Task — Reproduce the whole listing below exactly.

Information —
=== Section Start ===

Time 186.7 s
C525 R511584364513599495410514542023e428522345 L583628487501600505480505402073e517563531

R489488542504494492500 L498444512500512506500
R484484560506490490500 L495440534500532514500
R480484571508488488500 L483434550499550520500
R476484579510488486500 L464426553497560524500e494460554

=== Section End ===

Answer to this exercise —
Time 186.7 s
C525 R511584364513599495410514542023e428522345 L583628487501600505480505402073e517563531

R489488542504494492500 L498444512500512506500
R484484560506490490500 L495440534500532514500
R480484571508488488500 L483434550499550520500
R476484579510488486500 L464426553497560524500e494460554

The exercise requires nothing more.